“Interesting!”
“Yes. I have an idea that the lean spinster is a heroine. Not the sort of heroine one troubles oneself about, of course. But while they were talking about a certain ‘Nell,’ who is evidently the object of Jordan’s priceless but transient affections just now, I looked into their rooms, their poor little dining-room, their bare, long drawing-room, and I saw such a history of pinched lives and sordid struggles as made me long for pen and paper.”
Clifford groaned.
“It doesn’t take much to make you do that!” he grumbled. “And I don’t think your subject a very interesting one.”
“Of course you would not.

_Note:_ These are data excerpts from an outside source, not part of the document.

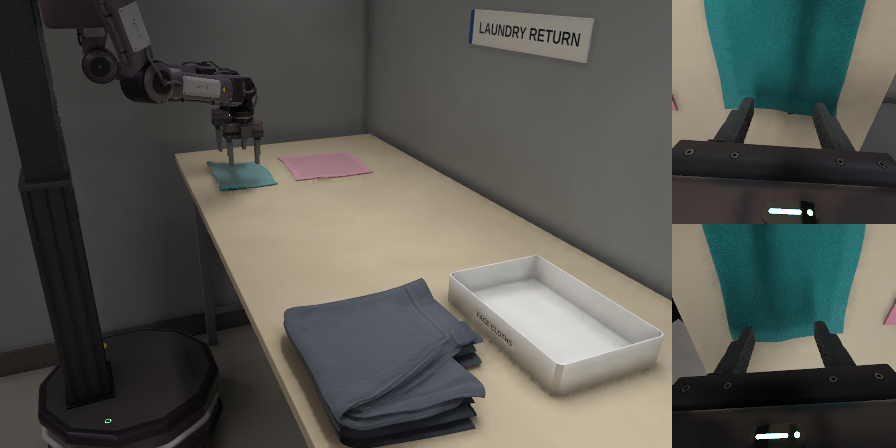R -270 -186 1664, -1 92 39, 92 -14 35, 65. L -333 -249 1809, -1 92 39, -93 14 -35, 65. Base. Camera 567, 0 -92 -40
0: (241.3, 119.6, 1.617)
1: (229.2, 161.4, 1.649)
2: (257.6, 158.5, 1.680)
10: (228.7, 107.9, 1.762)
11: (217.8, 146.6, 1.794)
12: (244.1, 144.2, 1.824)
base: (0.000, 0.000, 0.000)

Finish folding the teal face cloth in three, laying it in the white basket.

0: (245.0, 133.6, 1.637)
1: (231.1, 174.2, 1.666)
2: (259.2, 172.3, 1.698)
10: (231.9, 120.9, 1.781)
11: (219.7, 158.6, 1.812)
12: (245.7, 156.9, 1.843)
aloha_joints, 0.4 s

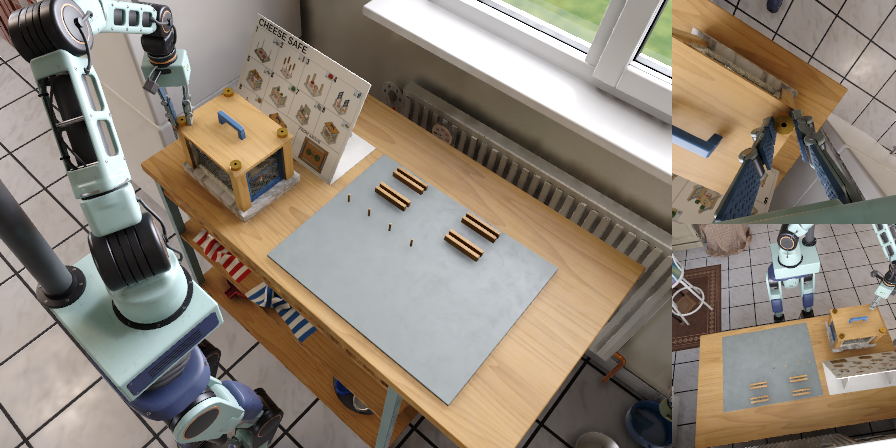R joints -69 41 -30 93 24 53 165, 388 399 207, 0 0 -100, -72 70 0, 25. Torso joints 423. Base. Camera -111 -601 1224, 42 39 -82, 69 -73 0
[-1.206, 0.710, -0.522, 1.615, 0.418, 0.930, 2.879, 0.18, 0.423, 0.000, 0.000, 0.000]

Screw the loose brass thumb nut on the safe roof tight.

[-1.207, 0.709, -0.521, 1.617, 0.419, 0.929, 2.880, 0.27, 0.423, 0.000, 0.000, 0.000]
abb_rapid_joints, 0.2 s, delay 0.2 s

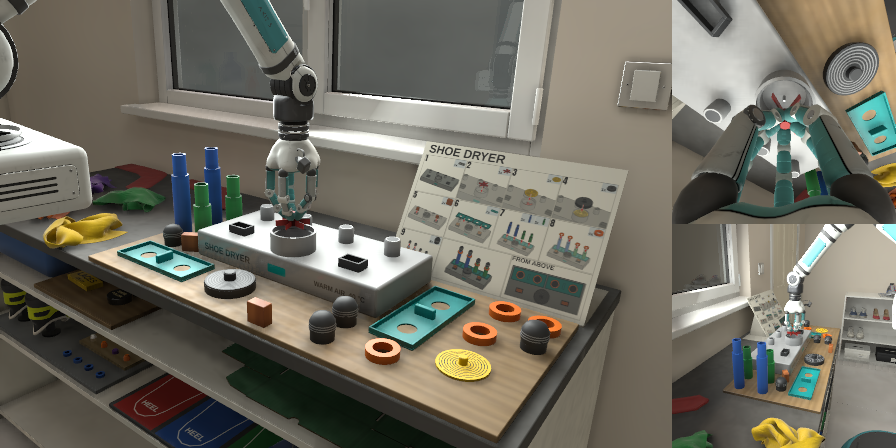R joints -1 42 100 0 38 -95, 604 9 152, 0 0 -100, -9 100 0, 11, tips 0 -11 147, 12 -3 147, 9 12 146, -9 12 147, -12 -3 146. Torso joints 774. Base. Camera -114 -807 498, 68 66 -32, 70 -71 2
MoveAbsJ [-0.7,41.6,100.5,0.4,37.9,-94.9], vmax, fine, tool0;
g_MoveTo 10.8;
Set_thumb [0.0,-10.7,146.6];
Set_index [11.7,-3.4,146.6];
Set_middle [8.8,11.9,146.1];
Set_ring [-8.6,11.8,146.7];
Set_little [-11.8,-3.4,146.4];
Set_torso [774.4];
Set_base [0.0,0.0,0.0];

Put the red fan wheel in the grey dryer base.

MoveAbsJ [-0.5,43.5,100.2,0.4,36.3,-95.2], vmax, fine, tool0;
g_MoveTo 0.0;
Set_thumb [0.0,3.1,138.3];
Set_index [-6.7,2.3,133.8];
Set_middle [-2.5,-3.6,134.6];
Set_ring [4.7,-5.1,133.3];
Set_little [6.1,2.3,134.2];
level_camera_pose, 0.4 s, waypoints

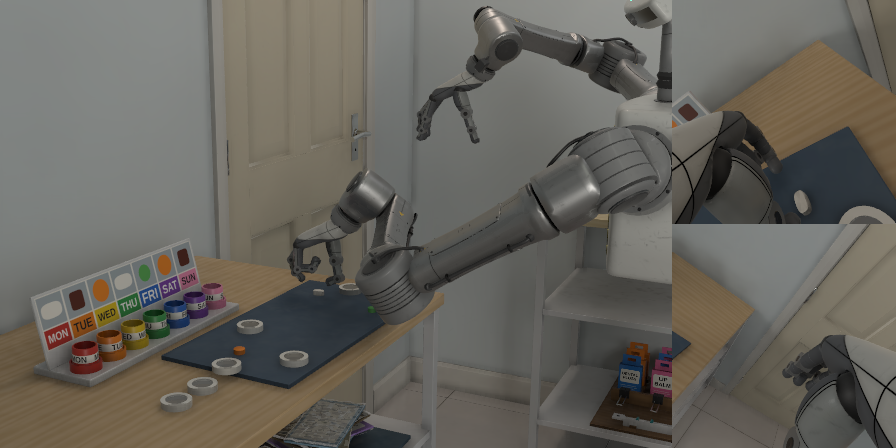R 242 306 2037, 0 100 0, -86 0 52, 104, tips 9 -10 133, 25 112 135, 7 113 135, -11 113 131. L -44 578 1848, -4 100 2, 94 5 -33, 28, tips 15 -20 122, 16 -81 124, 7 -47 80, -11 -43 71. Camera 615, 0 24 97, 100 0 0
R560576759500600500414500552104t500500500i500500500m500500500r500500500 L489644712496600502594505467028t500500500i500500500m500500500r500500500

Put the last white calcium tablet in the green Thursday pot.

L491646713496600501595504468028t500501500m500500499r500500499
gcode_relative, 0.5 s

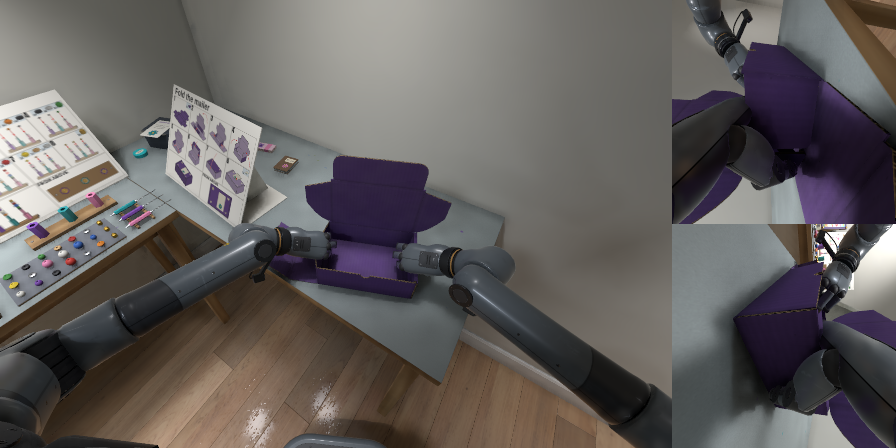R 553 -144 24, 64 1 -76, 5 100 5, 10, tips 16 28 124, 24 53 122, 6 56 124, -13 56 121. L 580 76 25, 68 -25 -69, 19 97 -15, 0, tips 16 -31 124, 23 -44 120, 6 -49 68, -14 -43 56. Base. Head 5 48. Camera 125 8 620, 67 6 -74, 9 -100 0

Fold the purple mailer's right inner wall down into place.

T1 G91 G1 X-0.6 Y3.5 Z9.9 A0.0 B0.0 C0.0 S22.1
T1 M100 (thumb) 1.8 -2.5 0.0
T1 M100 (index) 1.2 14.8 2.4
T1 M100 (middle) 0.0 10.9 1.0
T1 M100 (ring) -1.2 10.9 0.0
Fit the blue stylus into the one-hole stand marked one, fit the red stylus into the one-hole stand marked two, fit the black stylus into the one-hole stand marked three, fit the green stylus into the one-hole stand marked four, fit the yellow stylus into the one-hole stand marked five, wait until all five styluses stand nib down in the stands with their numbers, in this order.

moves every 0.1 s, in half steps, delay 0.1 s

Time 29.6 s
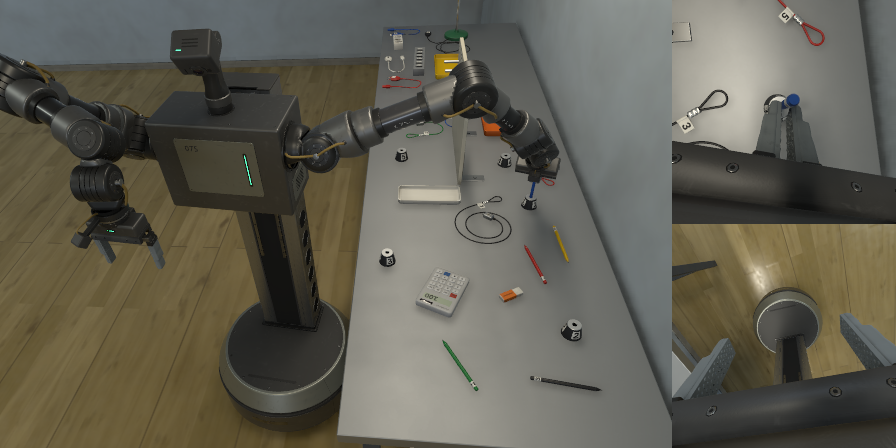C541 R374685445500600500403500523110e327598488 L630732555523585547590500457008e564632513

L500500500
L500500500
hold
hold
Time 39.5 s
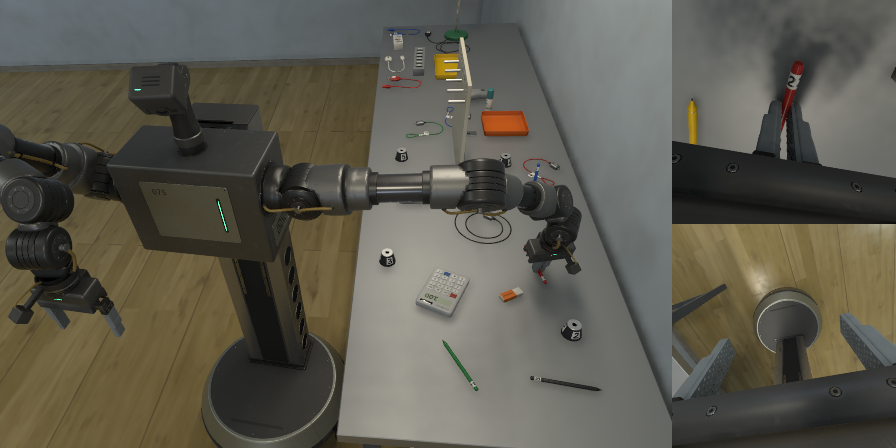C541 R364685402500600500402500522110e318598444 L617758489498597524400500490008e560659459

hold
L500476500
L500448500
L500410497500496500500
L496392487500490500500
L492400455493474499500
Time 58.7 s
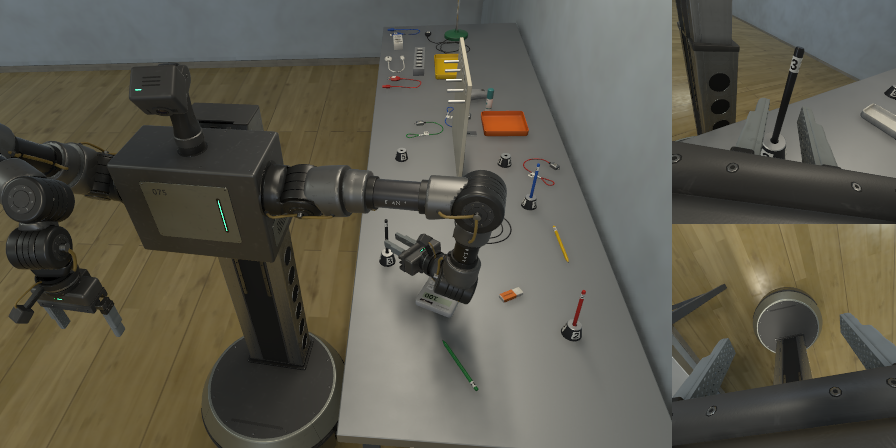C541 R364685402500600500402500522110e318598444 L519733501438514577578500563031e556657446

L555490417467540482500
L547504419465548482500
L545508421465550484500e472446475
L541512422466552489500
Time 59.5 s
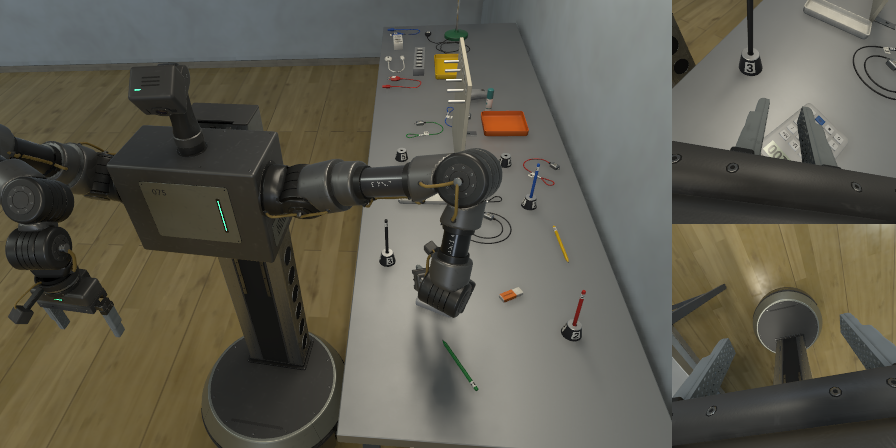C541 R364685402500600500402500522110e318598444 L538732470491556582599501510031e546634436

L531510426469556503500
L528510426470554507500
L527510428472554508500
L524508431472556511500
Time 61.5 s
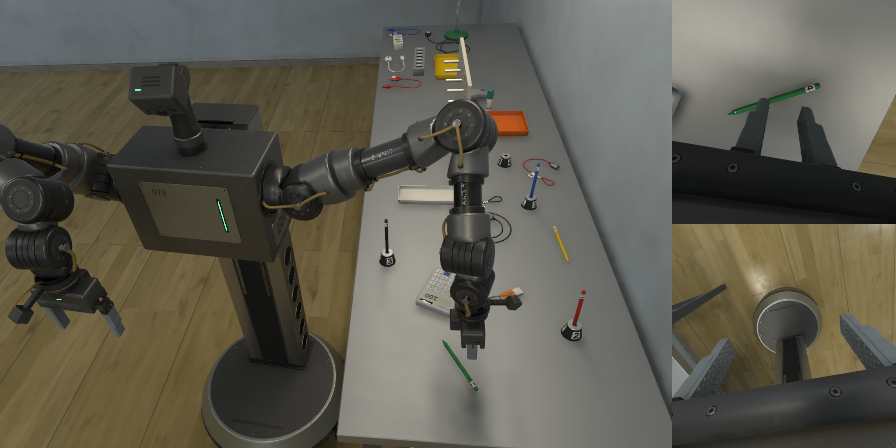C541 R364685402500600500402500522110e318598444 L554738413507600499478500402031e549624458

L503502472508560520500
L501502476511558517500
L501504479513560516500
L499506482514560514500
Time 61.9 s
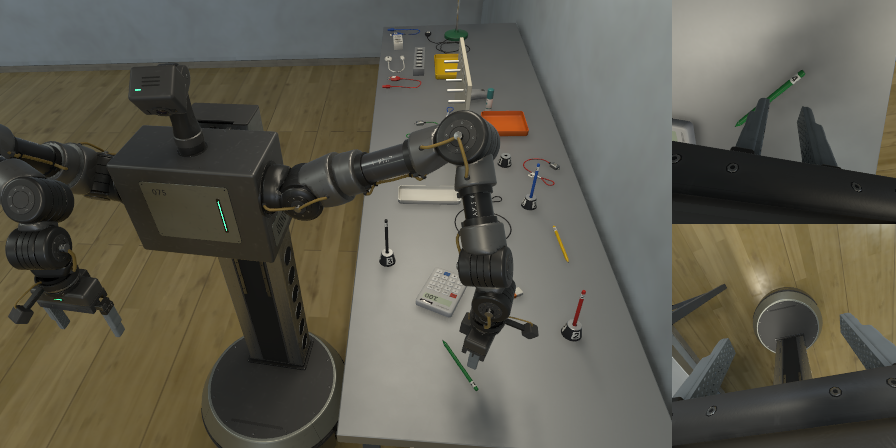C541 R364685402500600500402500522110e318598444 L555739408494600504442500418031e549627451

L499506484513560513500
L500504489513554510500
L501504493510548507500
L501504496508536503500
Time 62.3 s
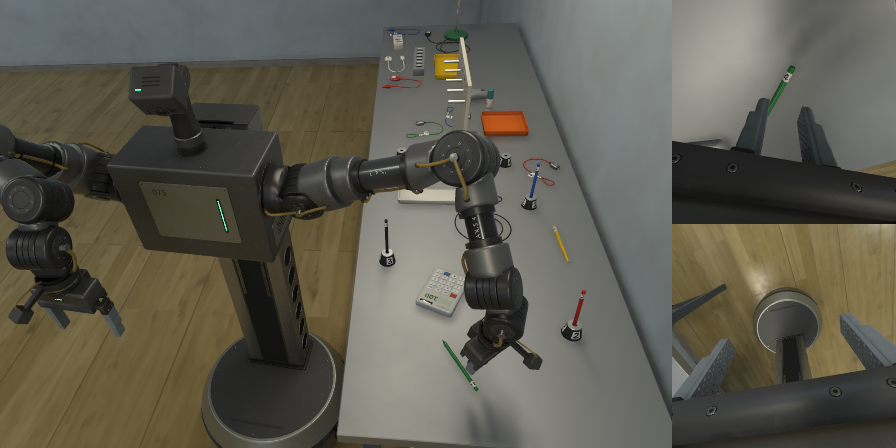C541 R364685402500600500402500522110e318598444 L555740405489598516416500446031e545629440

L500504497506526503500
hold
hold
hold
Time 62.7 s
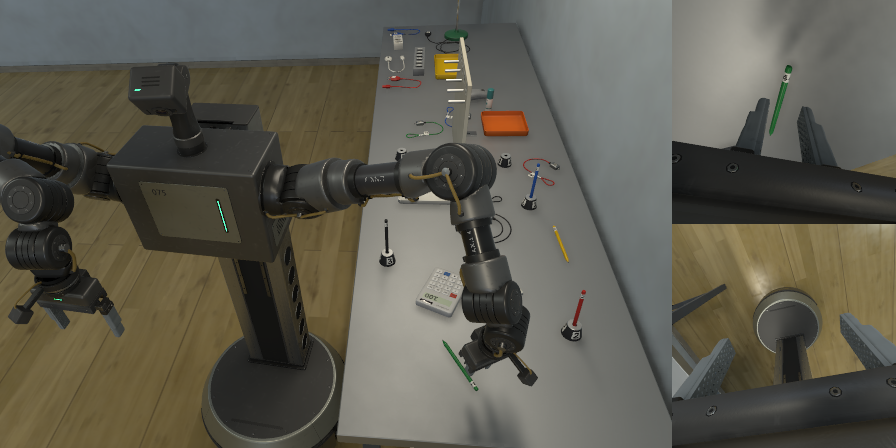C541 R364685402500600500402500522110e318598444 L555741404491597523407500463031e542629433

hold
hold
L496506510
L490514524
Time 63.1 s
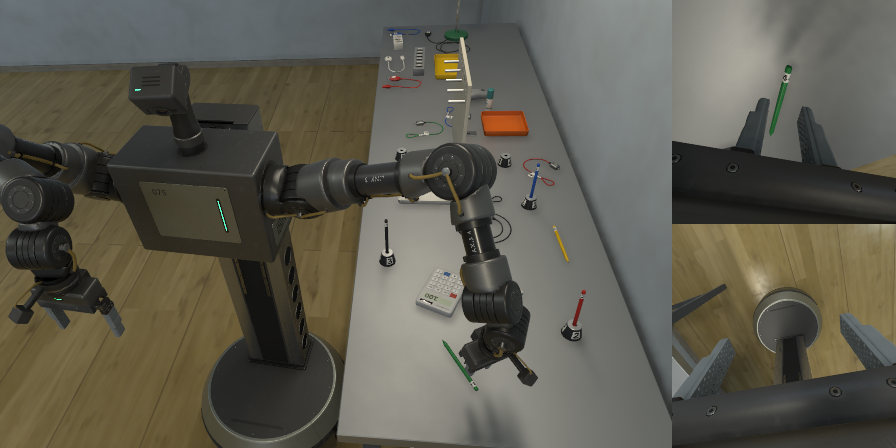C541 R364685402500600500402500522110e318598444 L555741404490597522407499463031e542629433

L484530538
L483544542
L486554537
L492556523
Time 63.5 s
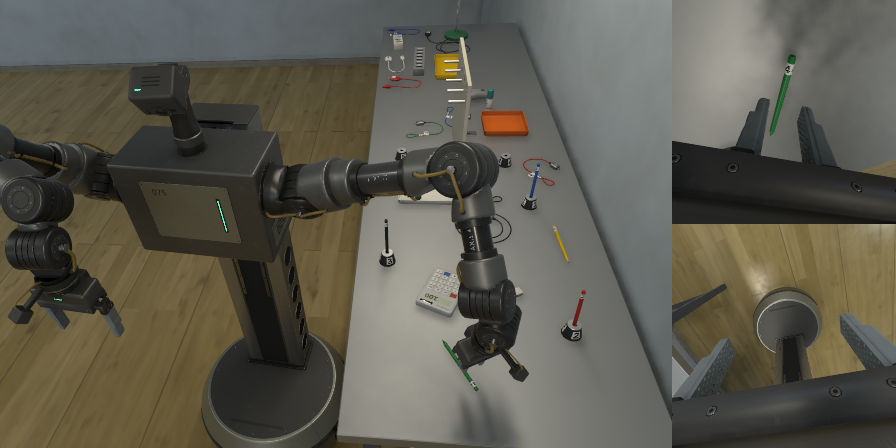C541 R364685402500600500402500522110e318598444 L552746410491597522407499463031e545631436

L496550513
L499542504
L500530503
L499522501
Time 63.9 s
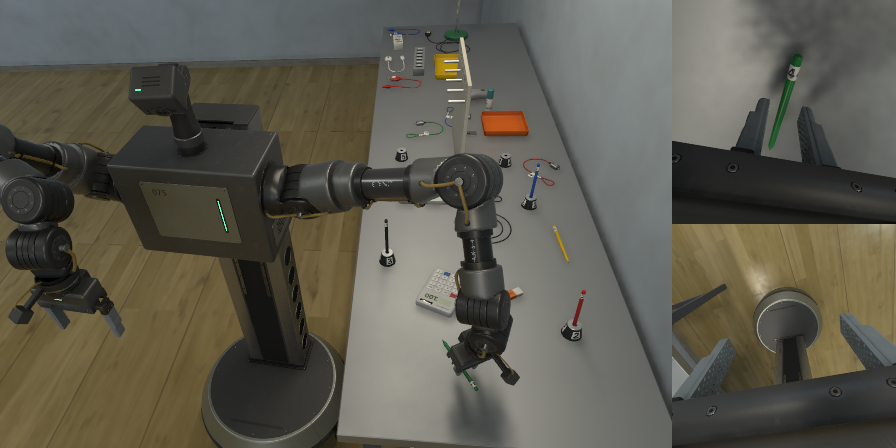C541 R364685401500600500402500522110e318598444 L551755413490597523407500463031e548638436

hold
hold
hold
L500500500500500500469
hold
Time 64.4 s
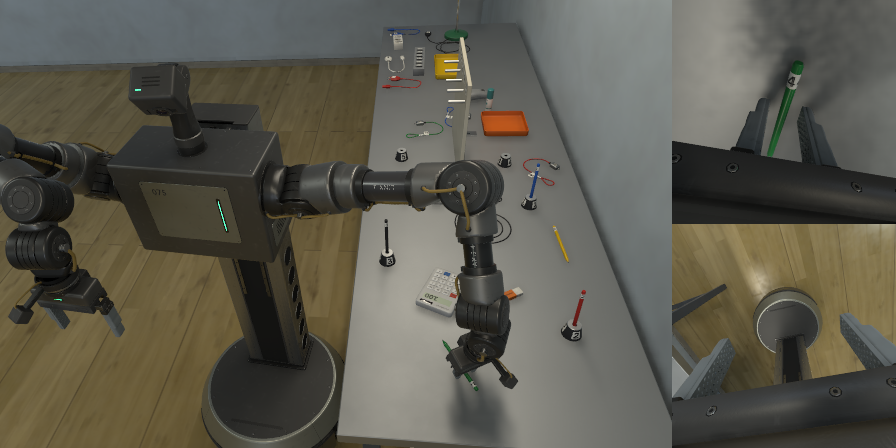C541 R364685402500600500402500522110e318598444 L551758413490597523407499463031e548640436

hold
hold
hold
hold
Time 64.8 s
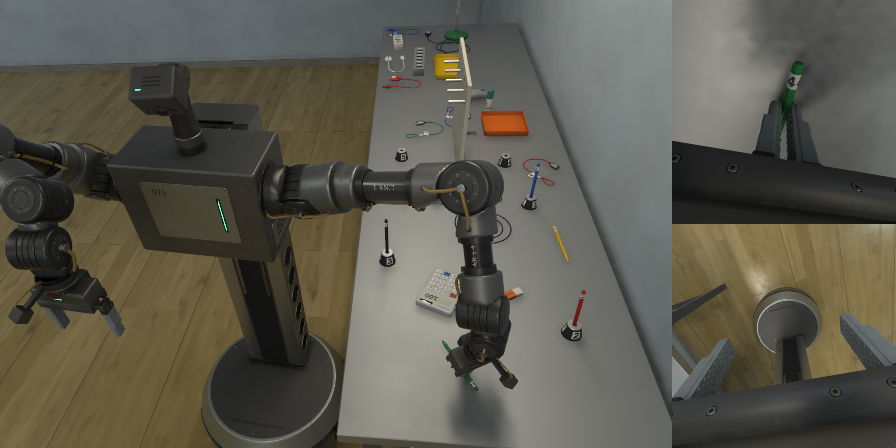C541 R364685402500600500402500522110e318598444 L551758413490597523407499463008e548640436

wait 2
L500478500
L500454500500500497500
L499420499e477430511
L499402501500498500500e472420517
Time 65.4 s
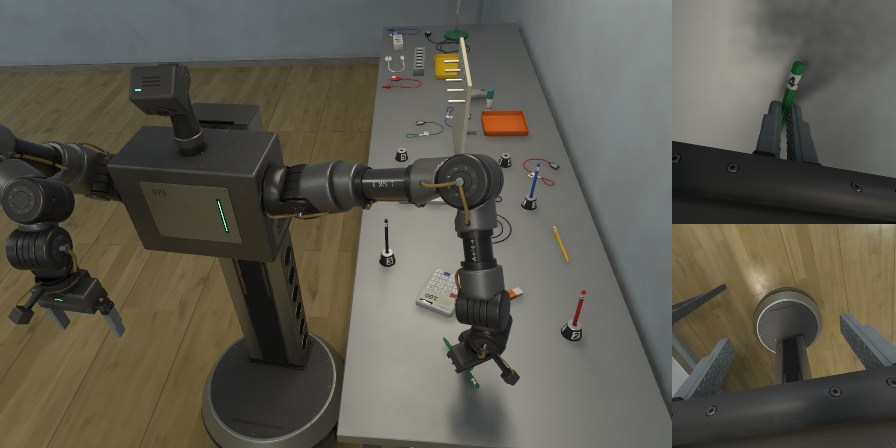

It is not obvious or commonplace or highly-colored enough for you,” retorted Otto. “But to my mind there is something infinitely pathetic in the tattered old coat of this dignified and distinguished-looking old man, and in the darns which the daughter must have lost the brightness of her eyes over.”
“Decidedly, my dear boy, you must do it in poetry, not prose,” said Clifford, mockingly.
Otto would have retorted, but that they had now reached the little bridge over the river Fleet, and were within a few yards of the halfway house.
“This is the place where Jordan spends his afternoons,” said Otto, leading the way to the little inn.
“Let’s have him out.”
The Blue Lion was a very unpretending establishment, old, but without any pretensions to historical or archæological interest, small, inconvenient, and weather-beaten. Standing as it did midway between sleepy Stroan and democratic Courtstairs, it was the house of call for all the carriers, farmers and cattle-drovers all the year round, while in the months of July and August its little bar was thronged with the denizens of the Mile-end Road, who take their pleasure in brakes, with concertinas and howls and discordant songs.